AVAL DA CIÊNCIA> Boa parte dos cientistas torce o nariz diante da ideia de se usar uma fortíssima droga psicodélica para se tratar dependentes químicos. Porém, o crescimento no número de terapias bem-sucedidas e o início de novos estudos deram mais credibilidade à prática. Um deles começou em julho, conduzido pela Associação Multidisciplinar para Pesquisa de Psicodélicos (MAPS, na sigla em inglês), de Santa Cruz, na Califórnia. De acordo com a entidade, trata-se da primeira pesquisa sobre os efeitos de longo prazo da ibogaína na luta contra o vício. O levantamento é feito em cima de usuários de heroína, tratados com a droga por uma clínica do México, a Pangea Biomedics. O interesse dos pesquisadores surgiu após estudos que mostram os benefícios da prática. “Há cada vez mais aceitação por parte da comunidade científica”, afirma Randolph Hencken, diretor de comunicação da MAPS. Os pacientes da Pangea são, em boa parte, americanos que cruzam a fronteira para receber um tratamento considerado ilegal nos EUA (embora a pesquisa seja permitida por lá).
Já no Gabão, é considerada tesouro nacional.
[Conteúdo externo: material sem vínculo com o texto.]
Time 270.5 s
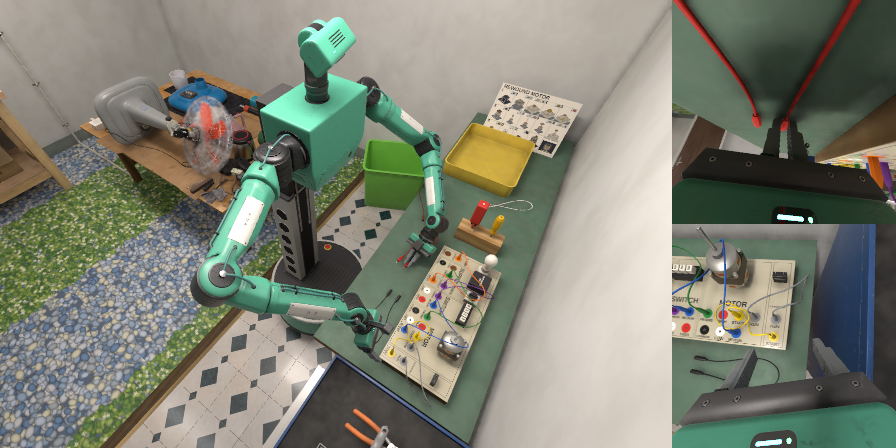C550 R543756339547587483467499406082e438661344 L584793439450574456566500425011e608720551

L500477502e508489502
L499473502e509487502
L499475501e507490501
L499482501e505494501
Na África Central, curandeiros usam a raiz em rituais contra as chamadas “doenças do espírito”.
Um deles, da religião Bouiti no Camarões, faz com que o participante coma uma grande quantidade de iboga (que pode chegar a 500 g) enquanto um grupo canta, toca e dança a noite inteira. A cerimônia de três dias pode produzir um coma induzido — o que é entendido como uma viagem ao mundo dos mortos. O objetivo, dizem, é receber revelações, curar doenças ou comunicar-se com aqueles que já morreram. Trabalho da antropóloga paulistana Bia Labate, que estudou a droga, afirma que “acredita-se que os pigmeus tenham descoberto a iboga em tempos imemoriáveis”. 
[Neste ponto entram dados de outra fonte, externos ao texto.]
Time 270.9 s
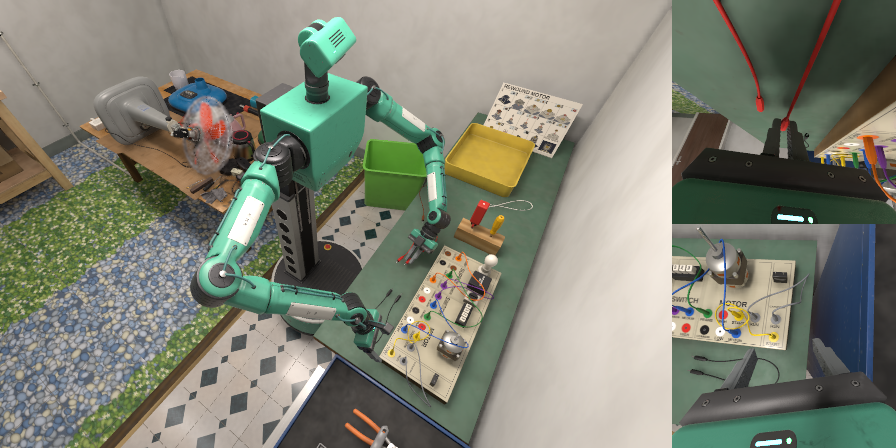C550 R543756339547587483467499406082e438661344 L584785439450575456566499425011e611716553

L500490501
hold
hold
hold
O EFEITO> Ainda não se sabe exatamente como essa substância atua no combate à dependência, mas dezenas de pesquisas em animais e humanos indicam que age em dois níveis: tanto na química cerebral como na psicologia do dependente. Por um lado, a droga estimula a produção do hormônio GDNF, que promove a regeneração do tecido nervoso e estimula a criação de conexões neuronais. Isso permitiria reparar áreas do cérebro associadas à dependência, além de favorecer a produção de serotonina e dopamina, neurotransmissores responsáveis pelas sensações de bem-estar e prazer. Isso explicaria o desaparecimento da fissura relatado pelos dependentes logo após sair de uma sessão. 
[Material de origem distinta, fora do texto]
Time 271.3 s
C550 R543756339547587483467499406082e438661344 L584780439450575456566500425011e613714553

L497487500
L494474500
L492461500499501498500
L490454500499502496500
Na outra frente, a ibogaína promoveria uma espécie de psicoterapia intensiva ao fazer o paciente enxergar imagens da própria vida enquanto a mente fica lúcida. Estas visões não seriam alucinações, como as imagens de uma viagem de LSD. É como sonhar de olhos abertos, o que ajudaria os dependentes a identificar fatores que os teriam empurrado para as drogas em determinados momentos da vida. Estudos com eletroencefalogramas feitos pela Universidade de Nova York, nos Estados Unidos, apontaram que ondas cerebrais de um paciente que tomou ibogaína têm o mesmo comportamento daquelas de alguém em REM (a fase do sono em que sonhamos). “O sonho renova a mente e, se no sono comum temos apenas cinco minutos de sonho a cada duas horas, na ibogaína são 12 horas de sonho intensivo”, aponta o gastroenterologista Bruno Daniel Rasmussen Chaves, que estuda o tema desde 1994 e participará da pequisa da Unifesp. 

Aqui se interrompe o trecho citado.